Persistence Pays Off

By Eliza Wheeler 

Advice from many of the speakers, as well as from the mentors, that stuck with me:

“Don’t be too hasty to start your career.”  “Keep creating great work, keep putting it out there.” “We want to see that you’re in this for the long run.”

Rather than just focusing on trying to get one story published, work on many ideas and show that you’re not just dipping your toes in the water. Or as literary agent Steven Malk said, “Don’t dabble.” Publishers and agents are interested in you as an author/illustrator, not just one good idea you might have. They want to invest in your future.

I often feel impatient with the process of getting published – but taking the time up front to hone your craft (by creating constantly) will pay off in the long run.

Trust Yourself

By Andrea Offermann

This is something I took from the mentorship program specifically. After visiting with all the mentors I looked through my notes and found that each one of them had responded to different aspects of my portfolio, sometimes even liking images or sequences that another mentor had recommended I take out. At first I was confused and felt that after talking to these 6 great minds and soaking up their imput I had ended up right at the start. But then I realized that they had all chosen to speak to me because something in my portfolio had resonated with them, they had liked something I had done. This convinced me that throughout learning about professionalizing my career and my work it is also important to trust my own choices.

The Who? and the Why?


The past 6 months has been a major step forward in focus. Mostly, it has been relentless focus on the work that comes from answering two major questions:

1) Who are these books for?
2) Why would they want to read them?

There are sub-questions to these, and of course the matter of matching my style (How) to the right subject (What).
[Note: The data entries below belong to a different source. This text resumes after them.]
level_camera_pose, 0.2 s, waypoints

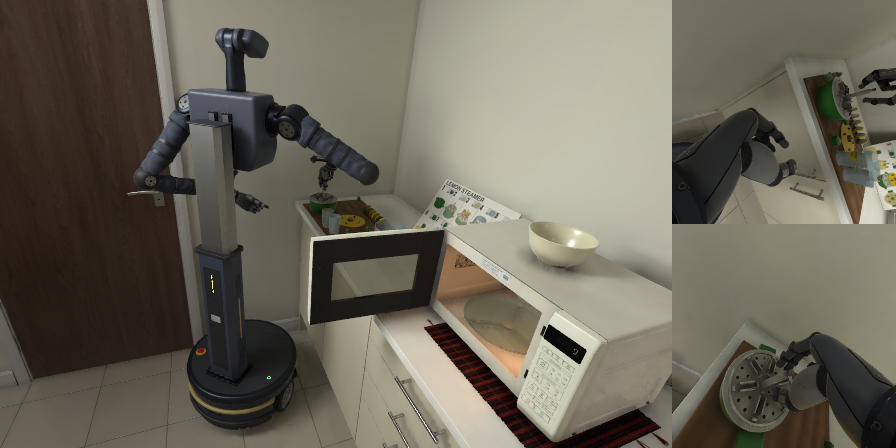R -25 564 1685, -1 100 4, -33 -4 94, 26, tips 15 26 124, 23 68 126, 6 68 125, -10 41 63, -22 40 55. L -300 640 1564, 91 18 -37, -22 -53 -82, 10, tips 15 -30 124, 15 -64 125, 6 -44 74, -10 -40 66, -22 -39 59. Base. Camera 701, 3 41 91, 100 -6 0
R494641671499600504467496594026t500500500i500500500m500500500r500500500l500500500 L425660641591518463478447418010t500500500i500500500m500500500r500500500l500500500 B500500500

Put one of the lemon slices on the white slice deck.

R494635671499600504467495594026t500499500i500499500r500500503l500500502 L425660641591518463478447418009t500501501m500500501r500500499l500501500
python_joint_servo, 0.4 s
Bit these seem more easily resolved when set against the Who? and the Why?

Marketing matters

It's easy to grow frustrated when you keep sending samples out only to have nothing happen, and my tendency then is to start sending out samples less and less as that growing frustration starts to make everything feel like a waste of time and energy.  One of the big things I left the conference with was the confirmation that you could be the next Chris van Allsburg, but if you don't stay on a busy publishers radar through frequent reminders, it doesn't matter.  For me, it was a matter of changing how I presented my samples ( thank you David Diaz).  Instead of sending individual samples, I took David's advice about sending a perfect bound compilation of my best samples.  Out of 20, I heard back on one, and was able to secure a book deal.  I guess the end result is, when your advertising  repeatedly doesn't work, stop spinning your wheels.  Shake it up, change things, and try again.
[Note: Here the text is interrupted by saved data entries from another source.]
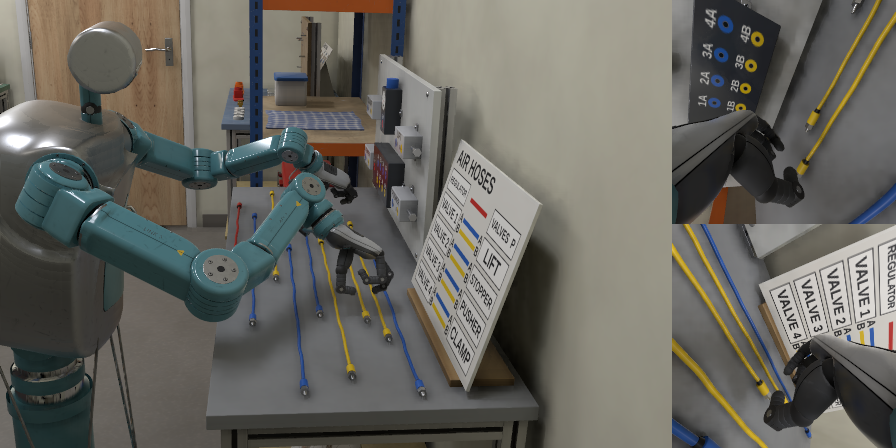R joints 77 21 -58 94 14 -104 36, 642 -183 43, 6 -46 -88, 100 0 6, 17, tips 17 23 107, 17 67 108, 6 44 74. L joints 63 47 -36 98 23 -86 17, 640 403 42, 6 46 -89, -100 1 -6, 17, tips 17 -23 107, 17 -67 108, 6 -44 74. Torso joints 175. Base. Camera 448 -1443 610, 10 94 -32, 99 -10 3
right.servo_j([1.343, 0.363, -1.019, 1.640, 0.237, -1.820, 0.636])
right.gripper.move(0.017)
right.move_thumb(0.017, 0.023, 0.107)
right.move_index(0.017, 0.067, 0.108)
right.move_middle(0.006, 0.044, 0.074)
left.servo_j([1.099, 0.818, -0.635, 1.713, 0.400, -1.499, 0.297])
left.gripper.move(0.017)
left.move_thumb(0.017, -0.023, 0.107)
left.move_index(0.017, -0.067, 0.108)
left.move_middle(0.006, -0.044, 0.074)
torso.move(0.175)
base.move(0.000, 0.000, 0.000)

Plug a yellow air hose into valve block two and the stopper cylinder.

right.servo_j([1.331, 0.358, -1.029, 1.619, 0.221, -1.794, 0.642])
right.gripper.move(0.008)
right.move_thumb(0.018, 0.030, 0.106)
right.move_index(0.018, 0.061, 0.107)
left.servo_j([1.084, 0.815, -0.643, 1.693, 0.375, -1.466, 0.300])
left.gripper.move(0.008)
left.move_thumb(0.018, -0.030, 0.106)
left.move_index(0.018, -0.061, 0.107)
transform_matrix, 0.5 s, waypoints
In the end, it's all about the story

One message I took away from my sessions with our mentors last summer as well as from the Illustrators' Intensive at the SCBWI NYC conference: story trumps all.
You can have the most impressive technique in the world but if your illustrations don't help tell the story, then it doesn't matter. This advice even applied to the makeup of my porfolio pieces: the ones that the mentors liked the most were ones that told a story with character interaction (where characters could be inanimate objects) and emotion. I also needed to show that I could draw a sequence of images that told a story.
The same principle applies to format. No matter how fancy the bells and whistles on a digital picture book, if it doesn't have a good STORY, then it's not going to succeed.